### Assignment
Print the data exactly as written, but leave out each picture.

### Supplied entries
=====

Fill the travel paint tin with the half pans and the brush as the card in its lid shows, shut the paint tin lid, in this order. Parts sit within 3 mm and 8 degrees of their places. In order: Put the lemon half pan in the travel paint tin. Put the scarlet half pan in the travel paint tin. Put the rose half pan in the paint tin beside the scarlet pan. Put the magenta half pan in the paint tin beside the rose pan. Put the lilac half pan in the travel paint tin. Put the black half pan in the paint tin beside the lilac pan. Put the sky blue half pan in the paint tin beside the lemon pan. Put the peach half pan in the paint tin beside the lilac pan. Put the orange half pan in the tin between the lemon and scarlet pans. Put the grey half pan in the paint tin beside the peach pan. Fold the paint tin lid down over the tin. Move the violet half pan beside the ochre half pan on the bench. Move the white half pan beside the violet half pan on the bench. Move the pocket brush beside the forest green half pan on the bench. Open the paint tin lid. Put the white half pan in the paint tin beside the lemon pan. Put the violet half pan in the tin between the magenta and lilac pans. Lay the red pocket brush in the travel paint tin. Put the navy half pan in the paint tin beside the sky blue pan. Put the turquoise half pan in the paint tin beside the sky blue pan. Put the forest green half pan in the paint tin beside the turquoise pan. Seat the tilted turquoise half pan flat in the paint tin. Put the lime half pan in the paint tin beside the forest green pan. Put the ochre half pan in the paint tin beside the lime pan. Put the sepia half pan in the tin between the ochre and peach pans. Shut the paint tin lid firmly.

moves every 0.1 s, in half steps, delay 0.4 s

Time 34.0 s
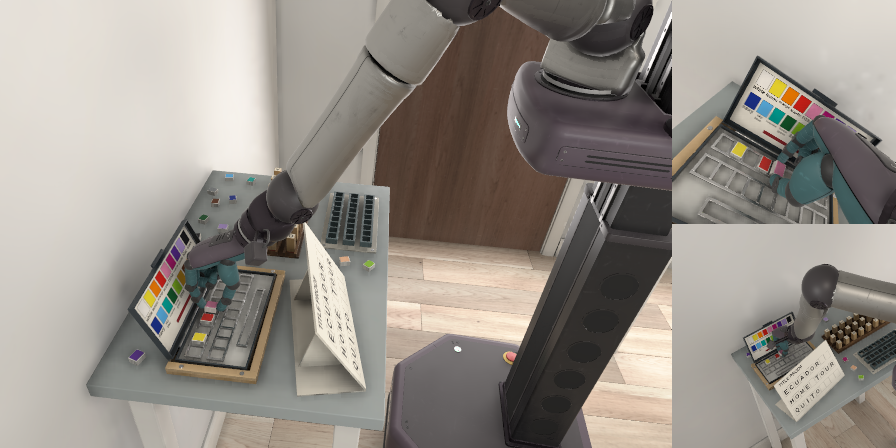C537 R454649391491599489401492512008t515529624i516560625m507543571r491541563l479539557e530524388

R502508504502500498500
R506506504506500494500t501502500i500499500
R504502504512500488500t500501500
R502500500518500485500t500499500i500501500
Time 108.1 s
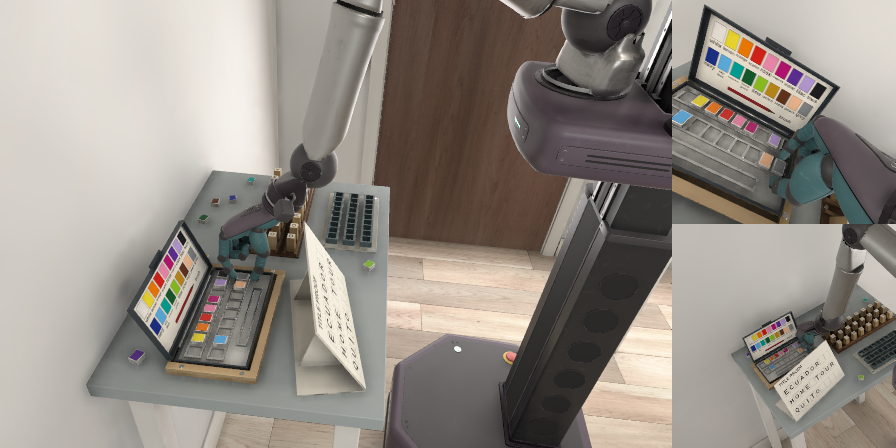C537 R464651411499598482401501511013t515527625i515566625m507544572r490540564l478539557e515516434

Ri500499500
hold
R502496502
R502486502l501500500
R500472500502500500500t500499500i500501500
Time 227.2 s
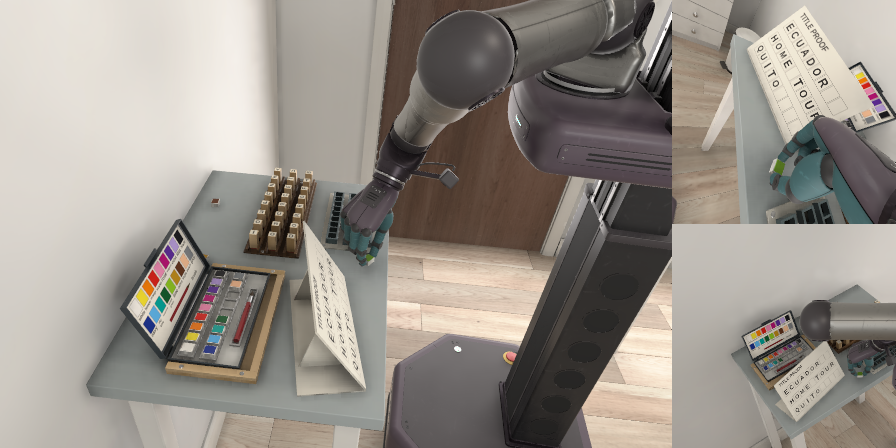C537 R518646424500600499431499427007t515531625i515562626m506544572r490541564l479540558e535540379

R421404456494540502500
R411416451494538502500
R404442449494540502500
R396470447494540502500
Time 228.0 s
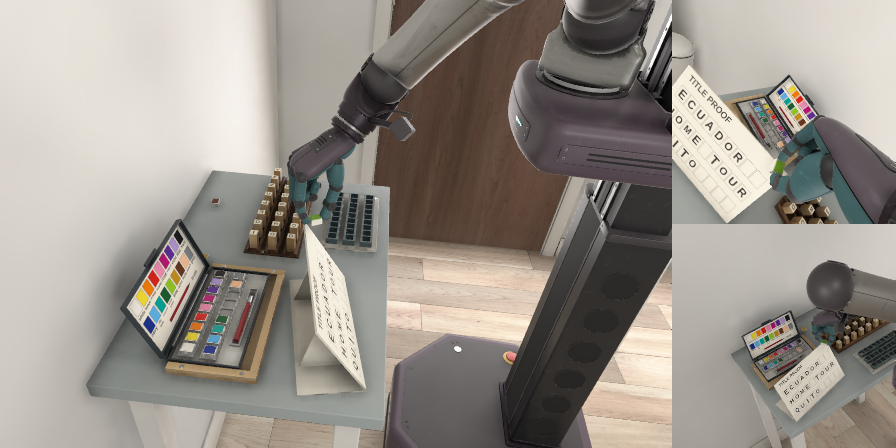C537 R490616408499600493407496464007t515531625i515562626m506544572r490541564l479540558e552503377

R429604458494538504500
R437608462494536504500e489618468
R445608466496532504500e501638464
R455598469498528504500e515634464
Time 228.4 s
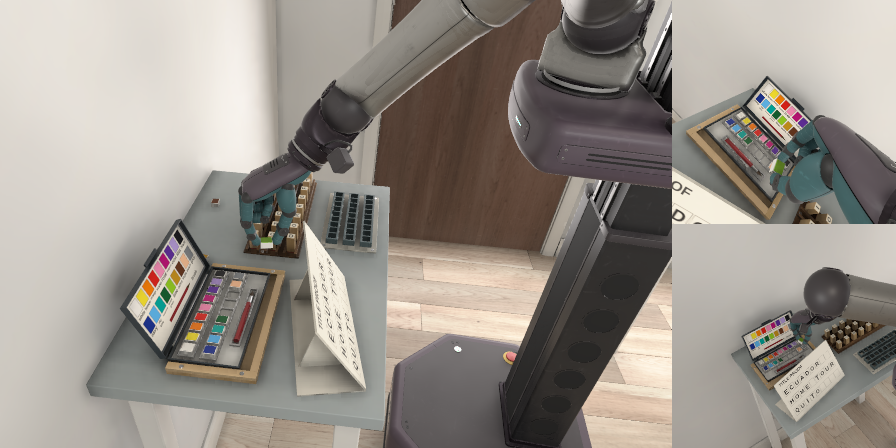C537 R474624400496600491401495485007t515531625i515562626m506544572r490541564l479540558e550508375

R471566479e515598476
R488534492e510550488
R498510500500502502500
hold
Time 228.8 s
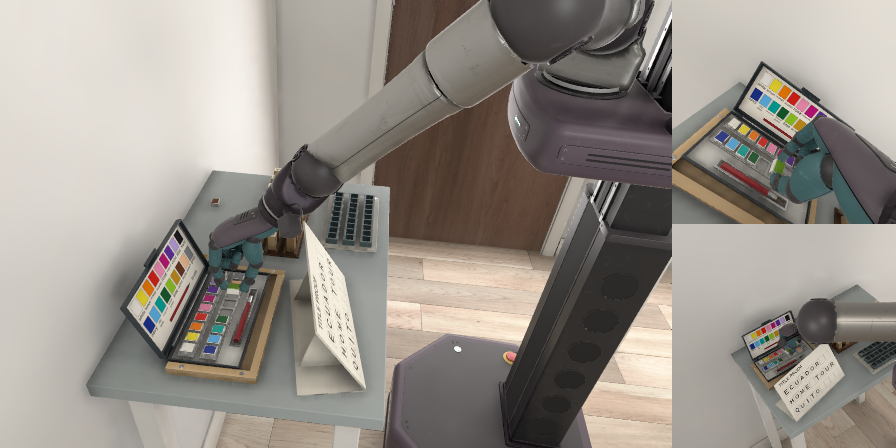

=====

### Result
Fill the travel paint tin with the half pans and the brush as the card in its lid shows, shut the paint tin lid, in this order. Parts sit within 3 mm and 8 degrees of their places. In order: Put the lemon half pan in the travel paint tin. Put the scarlet half pan in the travel paint tin. Put the rose half pan in the paint tin beside the scarlet pan. Put the magenta half pan in the paint tin beside the rose pan. Put the lilac half pan in the travel paint tin. Put the black half pan in the paint tin beside the lilac pan. Put the sky blue half pan in the paint tin beside the lemon pan. Put the peach half pan in the paint tin beside the lilac pan. Put the orange half pan in the tin between the lemon and scarlet pans. Put the grey half pan in the paint tin beside the peach pan. Fold the paint tin lid down over the tin. Move the violet half pan beside the ochre half pan on the bench. Move the white half pan beside the violet half pan on the bench. Move the pocket brush beside the forest green half pan on the bench. Open the paint tin lid. Put the white half pan in the paint tin beside the lemon pan. Put the violet half pan in the tin between the magenta and lilac pans. Lay the red pocket brush in the travel paint tin. Put the navy half pan in the paint tin beside the sky blue pan. Put the turquoise half pan in the paint tin beside the sky blue pan. Put the forest green half pan in the paint tin beside the turquoise pan. Seat the tilted turquoise half pan flat in the paint tin. Put the lime half pan in the paint tin beside the forest green pan. Put the ochre half pan in the paint tin beside the lime pan. Put the sepia half pan in the tin between the ochre and peach pans. Shut the paint tin lid firmly.

moves every 0.1 s, in half steps, delay 0.4 s

Time 34.0 s
C537 R454649391491599489401492512008t515529624i516560625m507543571r491541563l479539557e530524388

R502508504502500498500
R506506504506500494500t501502500i500499500
R504502504512500488500t500501500
R502500500518500485500t500499500i500501500
Time 108.1 s
C537 R464651411499598482401501511013t515527625i515566625m507544572r490540564l478539557e515516434

Ri500499500
hold
R502496502
R502486502l501500500
R500472500502500500500t500499500i500501500
Time 227.2 s
C537 R518646424500600499431499427007t515531625i515562626m506544572r490541564l479540558e535540379

R421404456494540502500
R411416451494538502500
R404442449494540502500
R396470447494540502500
Time 228.0 s
C537 R490616408499600493407496464007t515531625i515562626m506544572r490541564l479540558e552503377

R429604458494538504500
R437608462494536504500e489618468
R445608466496532504500e501638464
R455598469498528504500e515634464
Time 228.4 s
C537 R474624400496600491401495485007t515531625i515562626m506544572r490541564l479540558e550508375

R471566479e515598476
R488534492e510550488
R498510500500502502500
hold
Time 228.8 s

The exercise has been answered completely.